Ph.D., Pennsylvania State University, 2006
Urban Sociology, Racial and Ethnic Relations, Immigration, Sexual Risk Behavior, Health
mgreif@gsu.edu
1053 General Classroom Building
(404) 413-6515
Research and Teaching Interests:
I currently focus on several important topics regarding race, urban sociology, and health in developing countries. I continue to examine the dramatic transformations in racial diversity currently underway in Los Angeles neighborhoods, and develop a multilevel framework for understanding interracial and interethnic differences in neighborhood attachment (i.e., expression of local sentiment and satisfaction, as well as behavioral engagement via neighboring and organizational participation). I also explore patterns of transnationalism (e.g., immigrants* sustained social, political, and economic connections with their former countries), which is an increasingly relevant aspect of the immigrant experience. In particular, I investigate how dual citizenship, ingroup attachment, and assimilation impact Asian and Hispanic immigrants* provision of monetary remittances to individuals in their native countries.

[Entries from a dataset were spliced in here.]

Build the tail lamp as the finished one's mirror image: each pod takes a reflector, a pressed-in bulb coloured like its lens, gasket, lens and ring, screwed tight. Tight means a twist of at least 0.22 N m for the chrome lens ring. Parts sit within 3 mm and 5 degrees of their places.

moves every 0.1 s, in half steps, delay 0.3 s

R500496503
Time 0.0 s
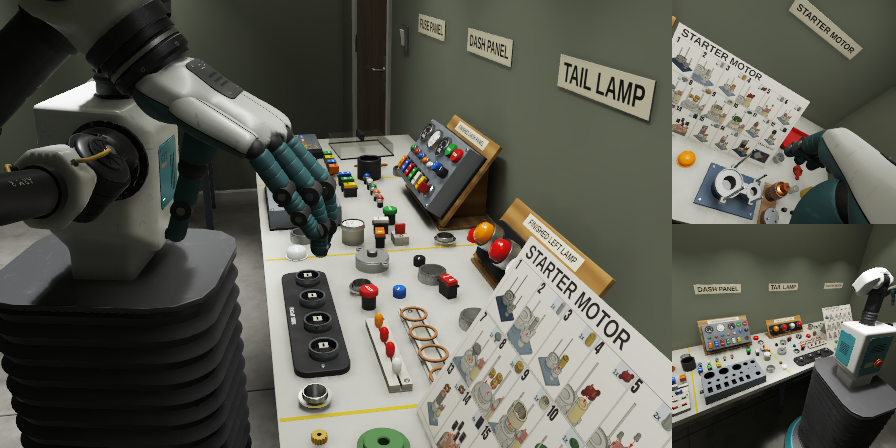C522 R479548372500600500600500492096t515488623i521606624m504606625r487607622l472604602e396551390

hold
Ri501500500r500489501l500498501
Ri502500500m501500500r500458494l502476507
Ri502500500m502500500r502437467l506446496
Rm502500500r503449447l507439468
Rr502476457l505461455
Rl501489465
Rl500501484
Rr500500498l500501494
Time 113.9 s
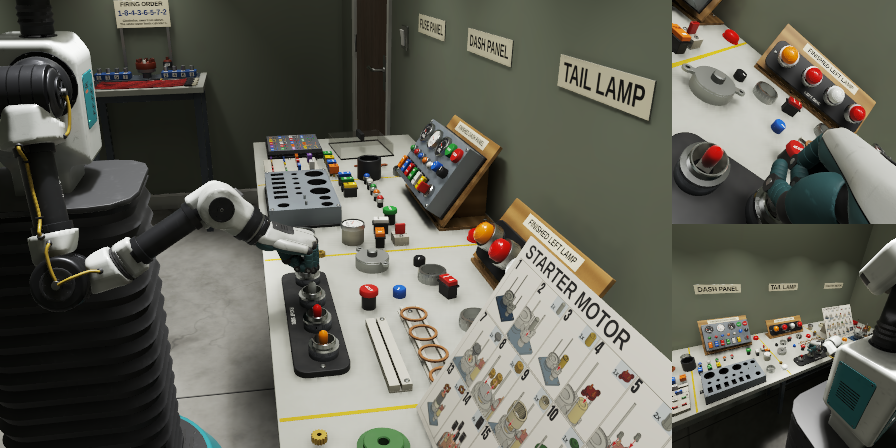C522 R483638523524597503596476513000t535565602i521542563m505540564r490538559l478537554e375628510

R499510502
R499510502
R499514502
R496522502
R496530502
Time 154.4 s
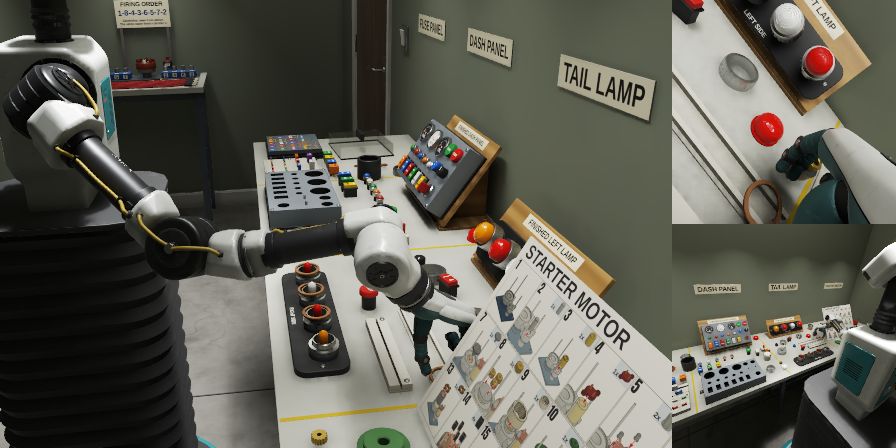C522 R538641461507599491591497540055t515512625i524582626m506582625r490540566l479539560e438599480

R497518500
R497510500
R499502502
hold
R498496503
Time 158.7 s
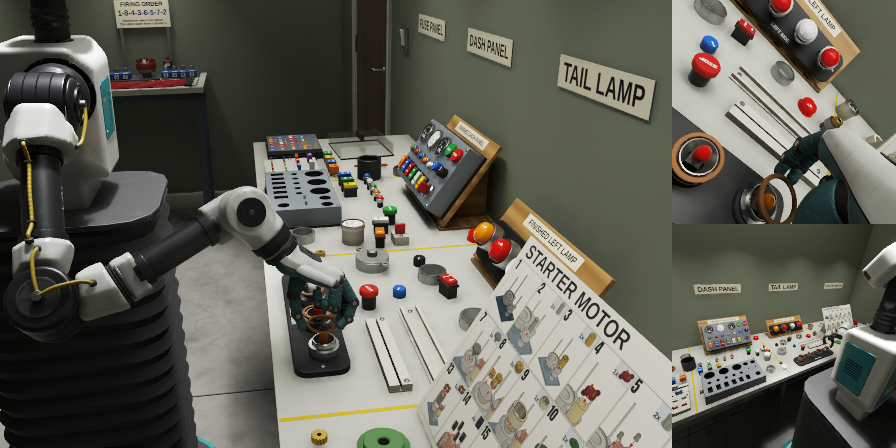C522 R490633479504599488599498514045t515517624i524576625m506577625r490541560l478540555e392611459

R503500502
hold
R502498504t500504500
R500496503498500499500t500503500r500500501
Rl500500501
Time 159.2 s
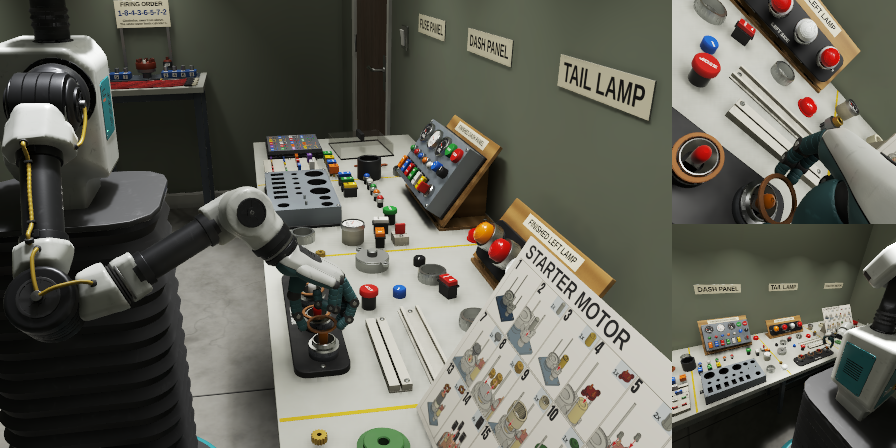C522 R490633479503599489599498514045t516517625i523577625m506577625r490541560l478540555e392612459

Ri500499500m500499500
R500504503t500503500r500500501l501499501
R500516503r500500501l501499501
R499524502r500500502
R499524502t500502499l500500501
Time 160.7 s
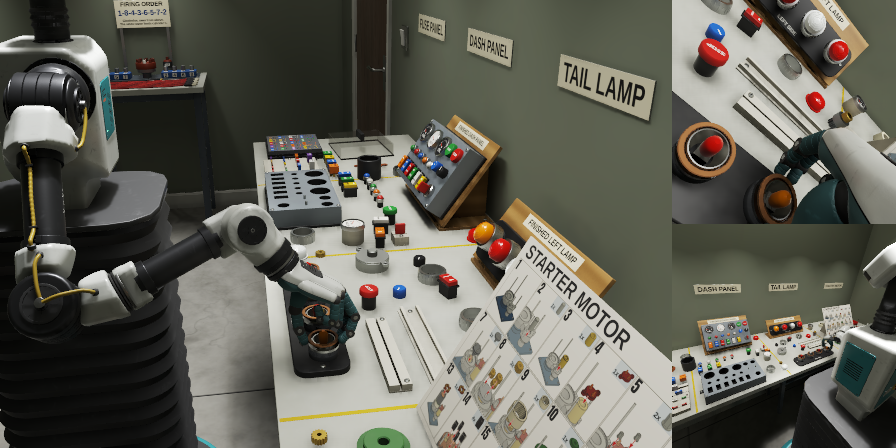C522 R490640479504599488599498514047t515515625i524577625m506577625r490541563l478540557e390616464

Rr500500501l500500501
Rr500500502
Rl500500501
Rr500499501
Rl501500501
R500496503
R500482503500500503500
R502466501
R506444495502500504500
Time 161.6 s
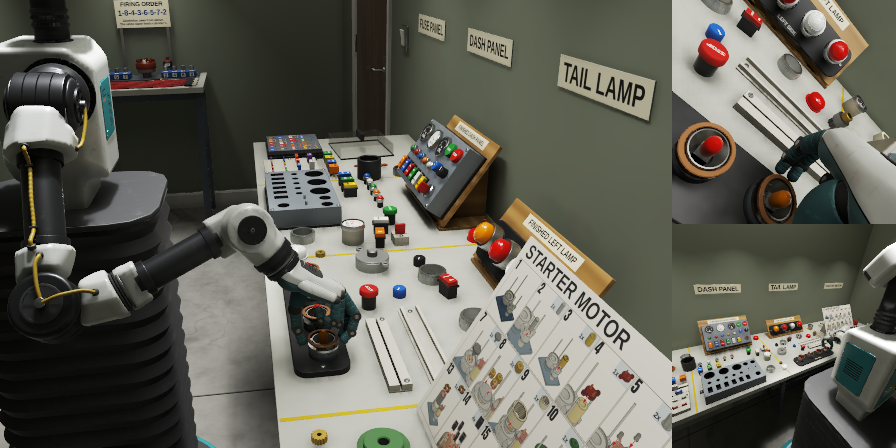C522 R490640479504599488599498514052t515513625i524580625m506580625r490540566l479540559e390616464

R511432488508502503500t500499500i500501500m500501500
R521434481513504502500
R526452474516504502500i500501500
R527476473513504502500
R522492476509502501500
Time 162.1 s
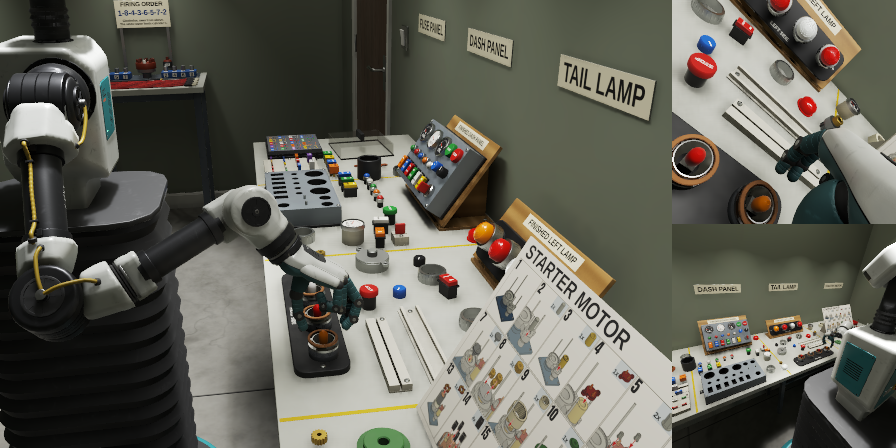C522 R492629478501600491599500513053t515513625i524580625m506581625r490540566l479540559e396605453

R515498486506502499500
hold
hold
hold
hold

I am also focusing on the link between residential mobility/migration and sexual risk behavior in Africa as well as in the United States. I explore how migration to (and residence in) harsh urban slums in Nairobi, Kenya affects sexual risk outcomes, including early age at first sex, lack of condom use, and multiple sexual partnership. The importance of this research is driven by the spread of HIV in sub-Saharan Africa. By highlighting the role of residential migration and the dissimilarity between previous residence and current slum context, this research presents a model that has not been sufficiently explored by relevant literature. In an extension of this idea, these patterns were explored across five African cities, including Nairobi, Ghana, Tanzania, Zimbabwe, and Uganda in order to establish whether the slum environment exerts a uniformly negative effect on all residents, which is an important consideration when forming policy suggestions for effective HIV interventions. This model will be applied to research on respondents in Los Angeles County, considering not only the effect of impoverished neighborhood residence on sexual risk outcomes, but also the influence of residence in ethnic enclaves on sexual behavior among Asians and Hispanics.